Using Local LLMs with Ollama

Introduction

BrainSoup supports the integration of local Large Language Models (LLMs) through Ollama, an open-source application. This feature is especially beneficial for users prioritizing data privacy, security, or those looking to manage costs effectively by running models on their own hardware.

What is Ollama?

Ollama is a versatile tool designed for running, creating, and sharing LLMs locally. It supports a variety of models including Llama2, Mistral, and Phi-2, making it a comprehensive solution for personal or organizational use. Ollama simplifies the process of managing these models with an easy-to-use command-line interface and an optional REST API for advanced use cases. It is compatible with macOS, Linux, and Windows platforms.

Step 1: Downloading and Installing Ollama

Visit the Ollama official website to download the latest version of the application suitable for your operating system.
Follow the installation instructions provided on the website to set up Ollama on your machine.

Step 2: Downloading a Model with the Ollama CLI

Open a terminal window on your machine.
Use the following command to download a model from the Ollama repository (replace <model_name> with the name of the model you wish to download):

ollama pull <model_name>

Tips:

You can find a list of available models with the command ollama list , or by visiting the Ollama library.
Some models are specifically optimized for certain domains or tasks, such as mathematics, programming, medical applications, role-playing, and more. By combining agents with different models, you can create your personalized team of experts.

Step 3: Integrating Ollama with BrainSoup

Once Ollama is installed, BrainSoup can automatically detect it if both applications are on the same machine. This seamless integration allows all installed Ollama models to become instantly available within BrainSoup.

For Local Installation:

BrainSoup detects Ollama automatically.
All models managed by Ollama will be listed in BrainSoup under the AI providers section in settings.

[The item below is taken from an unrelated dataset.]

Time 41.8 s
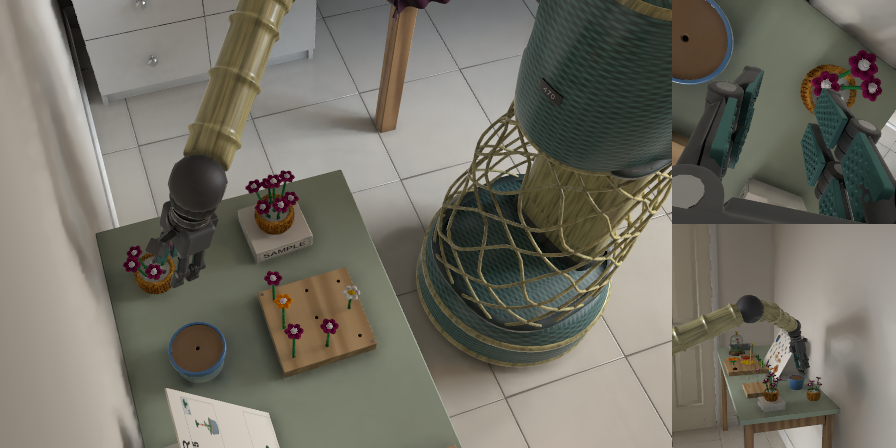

For Remote Installation or Docker:

If you have Ollama installed on a different machine or within a Docker container, you need to specify the URL of your Ollama server:

Navigate to the Settings screen in BrainSoup.
Go to the AI providers section.
Enter the URL of your remote Ollama server.
Click on the Connect button to establish the connection.

Step 4: Getting Started with Local LLMs in BrainSoup

All the models managed by Ollama are now accessible within BrainSoup. You can select the desired model for your agents in their respective settings. For this, follow these steps:

Open the agent settings by double-clicking on the agent's name in the left pane.
In the AI settings section, select the desired model from the dropdown list.

Conclusion

Integrating local LLMs via Ollama offers unparalleled control over your data privacy and computational resources. With this setup, you're equipped to harness the capabilities of advanced language models while maintaining full ownership of your data and infrastructure.

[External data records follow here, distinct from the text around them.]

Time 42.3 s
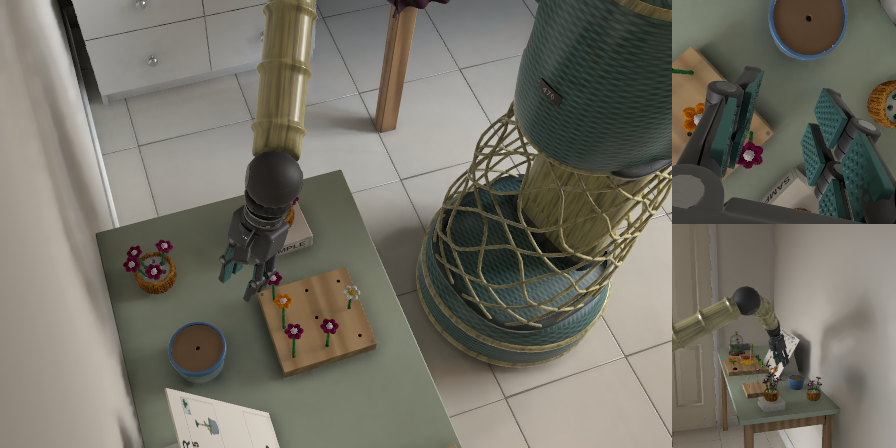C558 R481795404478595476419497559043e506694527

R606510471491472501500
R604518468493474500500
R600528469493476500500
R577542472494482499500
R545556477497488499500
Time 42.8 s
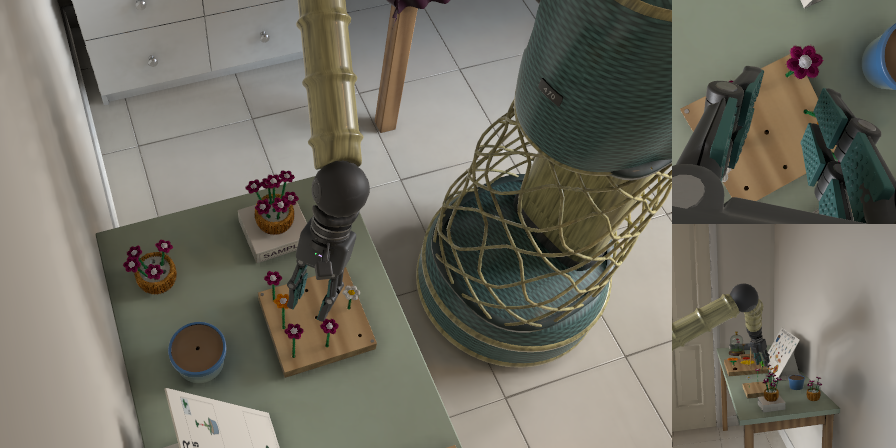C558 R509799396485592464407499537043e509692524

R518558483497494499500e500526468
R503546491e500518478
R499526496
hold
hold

Note: Most Ollama LLMs don't support function calls and are not multimodal, but your agent can still use tools, see images and listen to audio thanks to BrainSoup's ability to delegate these abilities to a more powerful LLM when needed. This multi-LLM cooperation is the cornerstone of BrainSoup, allowing you to leverage the strengths of different models without being limited by their individual capabilities.

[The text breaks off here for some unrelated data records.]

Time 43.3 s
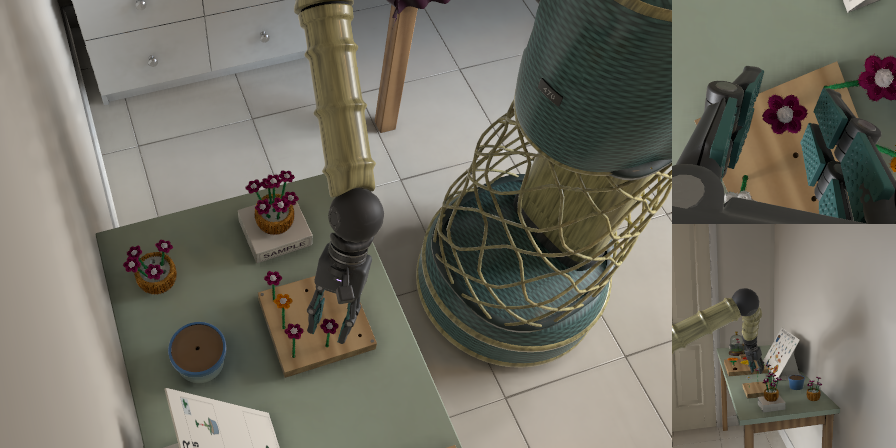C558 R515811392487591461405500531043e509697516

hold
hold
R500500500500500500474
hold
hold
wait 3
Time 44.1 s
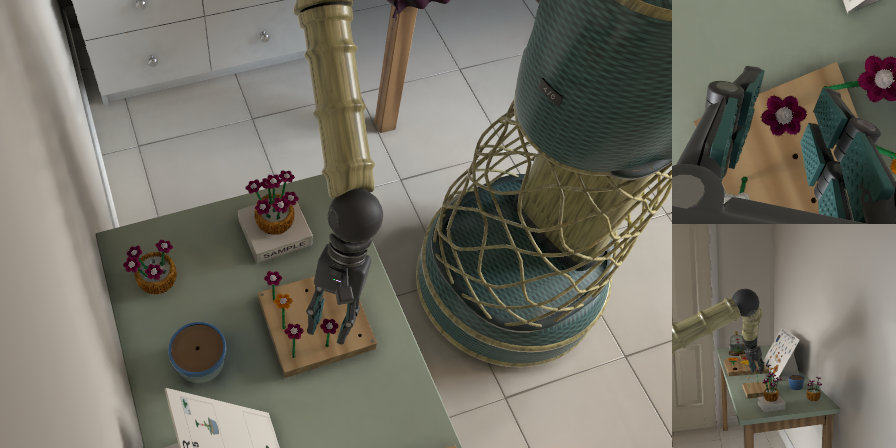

Warning: By default, most Ollama LLMs will run with a very small context window of 2048 tokens, which is just enough to manage simple conversations. For more advanced scenarios, where the agent needs to access documents and use tools, a context window of at least 8192 tokens is recommended. To increase the context window of an Ollama model, please follow our dedicated tutorial: Optimizing Ollama models for BrainSoup.